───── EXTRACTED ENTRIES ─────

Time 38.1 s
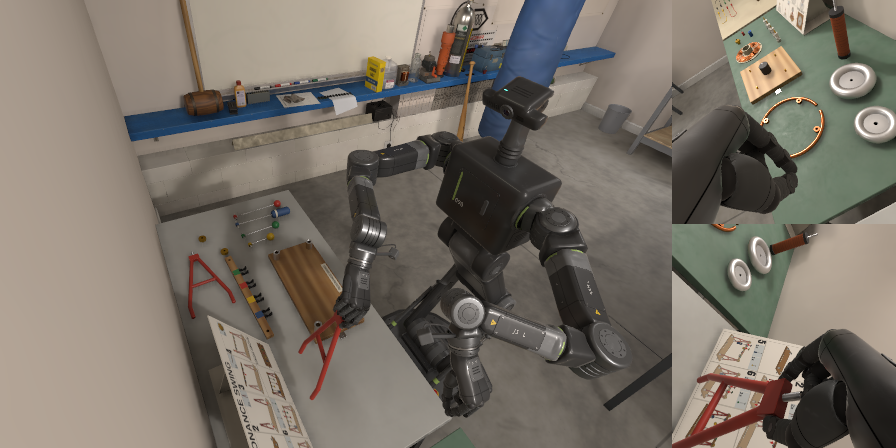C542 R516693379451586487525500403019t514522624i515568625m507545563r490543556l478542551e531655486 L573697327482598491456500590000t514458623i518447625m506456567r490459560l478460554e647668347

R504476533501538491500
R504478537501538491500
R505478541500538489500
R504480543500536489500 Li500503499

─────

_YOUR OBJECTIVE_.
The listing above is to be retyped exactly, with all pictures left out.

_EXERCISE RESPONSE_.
Time 38.1 s
C542 R516693379451586487525500403019t514522624i515568625m507545563r490543556l478542551e531655486 L573697327482598491456500590000t514458623i518447625m506456567r490459560l478460554e647668347

R504476533501538491500
R504478537501538491500
R505478541500538489500
R504480543500536489500 Li500503499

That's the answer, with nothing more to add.